What's the use case? Do you really have to do this?
If you did try to change the script's content by writing to the text content of a <script>
that was already in the document, it would not cause the new script content to be run, it would just change the contents of the DOM. The exact circumstances of what causes new script to be run when a <script>
element is manipulated vary from browser to browser (though HTML5 is trying to standardise it); for now it is better to avoid doing anything other than simply creating and appending a new script. (And even better to avoid scripting <script>
at all, if possible.)
Setting innerHTML
will work; RoToRa's method with createTextNode
is better though. For <script>
in an old-school-HTML document, innerHTML
will actually do the same thing as createTextNode
, since <script>
is a CDATA element which cannot contain markup.

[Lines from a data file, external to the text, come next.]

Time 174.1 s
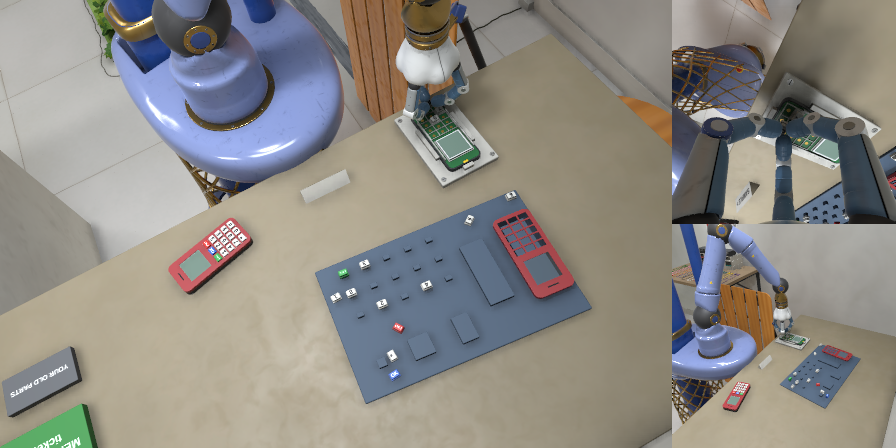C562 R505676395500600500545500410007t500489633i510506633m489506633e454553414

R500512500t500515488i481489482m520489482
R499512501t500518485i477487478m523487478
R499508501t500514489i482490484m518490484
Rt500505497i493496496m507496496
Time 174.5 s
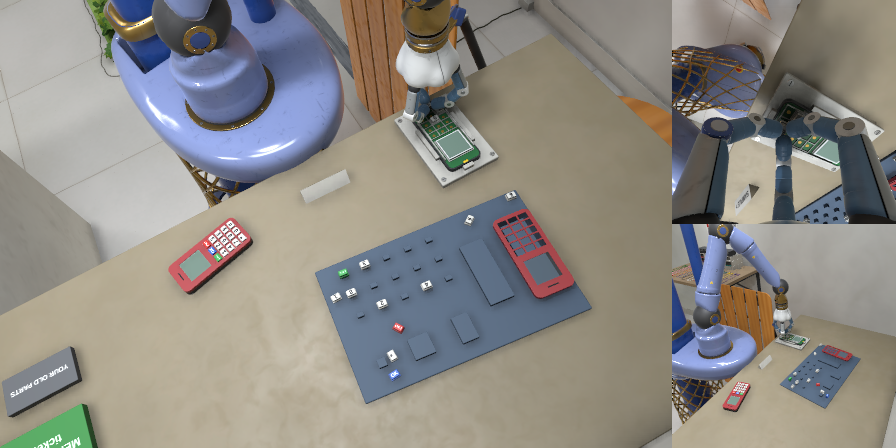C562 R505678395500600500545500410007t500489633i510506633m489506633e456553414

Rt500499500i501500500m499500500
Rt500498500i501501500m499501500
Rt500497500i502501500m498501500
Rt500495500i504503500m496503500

It would matter for XHTML-served-as-XML though, and in general it is cleaner to avoid innerHTML
and its escaping problems when you just want to set plain text.
Also, you can use [0]
instead of item(0)
(this is defined as part of the JavaScript DOM bindings), and you should in general avoid getAttribute
/setAttribute
; use the DOM HTML properties like se.type=...
instead, which are more readable and less buggy in IE (though the IE bugs wouldn't affect you for the type
attribute).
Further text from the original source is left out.